In this context, beta-2 Microglobulin (ß2M) is potentially a highly valuable biomarker for this purpose23,24. Established in renal physiology, circulating ß2M levels or ß2M clearances can be used to estimate glomerular filtration rate (GFR)23,25. This characteristic makes it a promising biomarker to quantify overall kidney replacement therapy efficiency, including residual kidney function23,24,25,26. Furthermore, circulating levels of ß2M go beyond kidney function or dialysis efficiency, as ß2M may also serve as a cardiovascular risk marker27, relevant not only for chronic kidney disease patients but also for those with other acute or chronic disease conditions28,29,30,31.

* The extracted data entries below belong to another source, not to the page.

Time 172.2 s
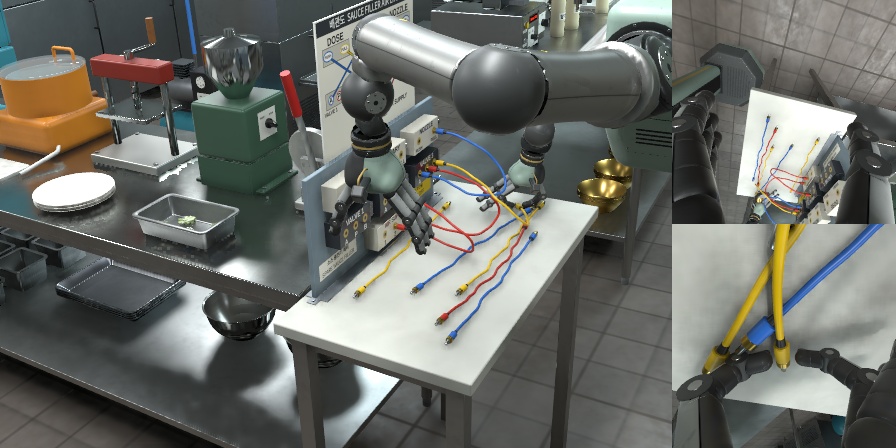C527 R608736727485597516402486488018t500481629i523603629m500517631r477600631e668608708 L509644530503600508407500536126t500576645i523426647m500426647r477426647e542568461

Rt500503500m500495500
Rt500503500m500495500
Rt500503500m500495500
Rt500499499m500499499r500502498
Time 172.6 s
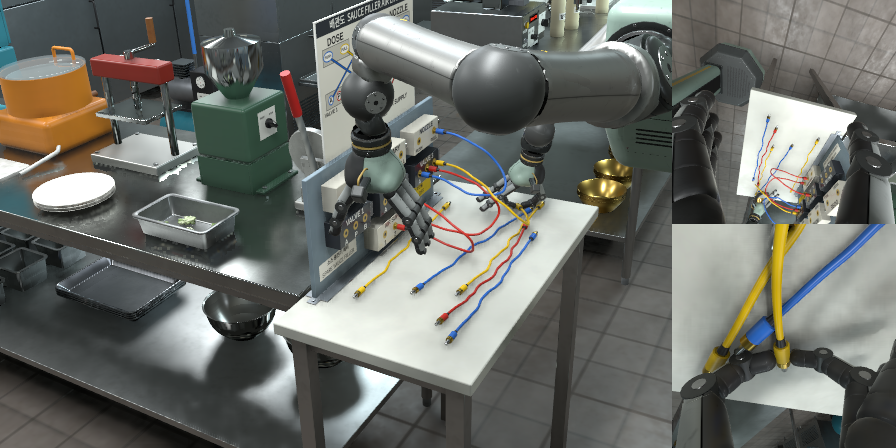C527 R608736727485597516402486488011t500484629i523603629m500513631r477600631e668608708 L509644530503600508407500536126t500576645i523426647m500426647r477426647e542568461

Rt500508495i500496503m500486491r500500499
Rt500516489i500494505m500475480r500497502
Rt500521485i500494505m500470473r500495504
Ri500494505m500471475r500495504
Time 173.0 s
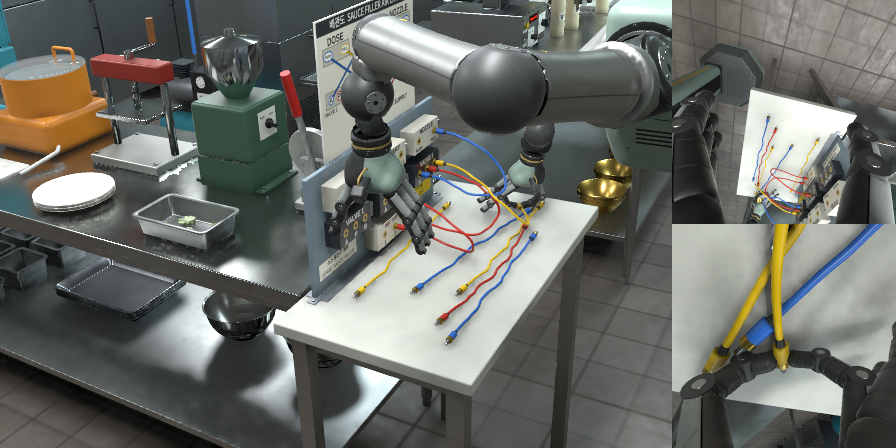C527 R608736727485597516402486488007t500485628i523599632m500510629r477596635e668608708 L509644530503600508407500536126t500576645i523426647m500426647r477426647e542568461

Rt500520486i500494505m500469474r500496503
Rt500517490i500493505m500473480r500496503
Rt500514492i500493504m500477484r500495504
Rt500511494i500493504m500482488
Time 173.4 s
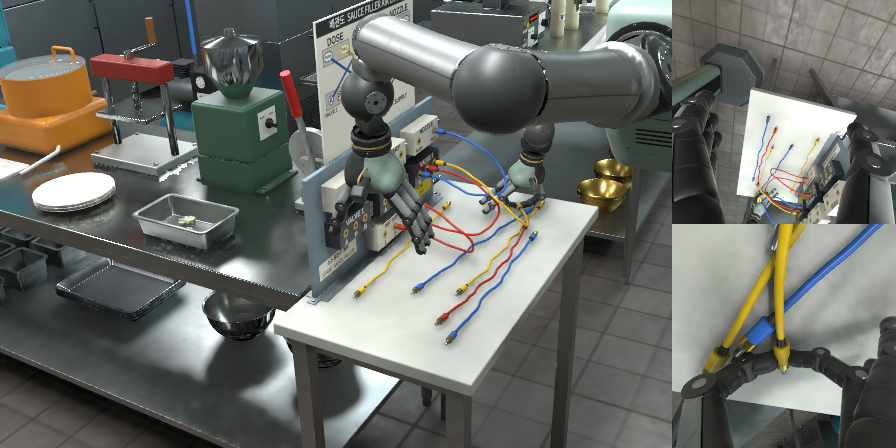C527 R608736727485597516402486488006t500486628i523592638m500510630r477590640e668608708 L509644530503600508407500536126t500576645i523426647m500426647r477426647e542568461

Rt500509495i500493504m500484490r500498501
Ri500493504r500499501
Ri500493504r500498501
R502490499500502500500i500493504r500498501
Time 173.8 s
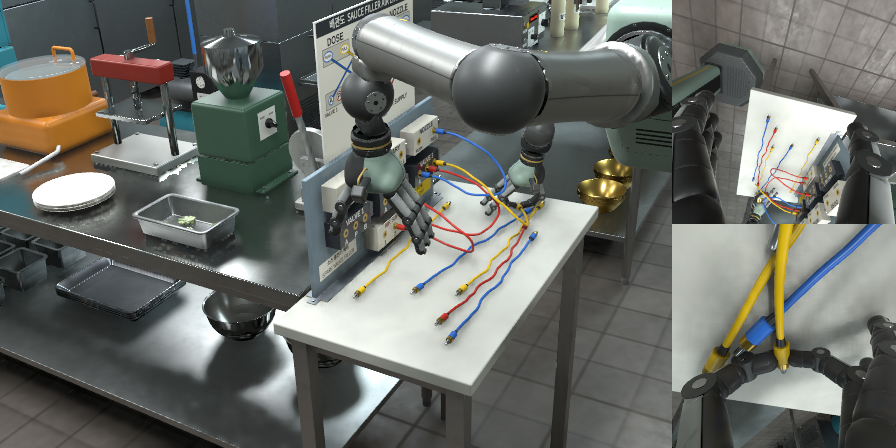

In this study, our aim was to explore an innovative approach to estimating the equivalent of a continuous dialytic clearance based on circulating levels of ß2M (eCDCß2M). To achieve this, we utilized the dataset from the French HDF study (FRENCHIE trial), which collected plasma/serum samples at various time points during the study and conducted centralized laboratory testing on various biomarkers, including ß2M, as part of the two-year follow-up32. Subsequently, we calculated an equivalent of glomerular filtration rate namely equivalent Continuous Dialytic Clearance (eCDCß2M) based on ß2M concentrations established by the CKD-EPI consortium23,33,34. Additionally, we assessed the effect of this eCDCβ2M equivalent of glomerular filtration rate on patient survival and compared this to conventional urea derived clearances by evaluating the predictive effect on patient survival in ESKD patients treated by both hemodialysis and hemodiafiltration.

Material and methods

Study design: the FRENCHIE trial

This study is a post hoc analysis of the FRENCHIE trial, which was a multicenter prospective randomized trial with open labeling32. The original study enrolled 381 elderly (over 65 years old) prevalent chronic hemodialysis (HD) patients, out of which 286 were studied as they had blood samples stored for post hoc analysis. These patients were divided equally (1:1 ratio) into two groups: one receiving high-flux HD and the other receiving postdilution HDF. The primary endpoint was to assess patient outcome (intradialytic morbidity) according to the dialysis modality from day 30 to day 120. Secondary outcomes included biological markers associated with cardiovascular disease, hospital admissions for any cause and those specifically due to cardiovascular conditions, death from any cause and cardiovascular-related deaths over a two-year follow-up period.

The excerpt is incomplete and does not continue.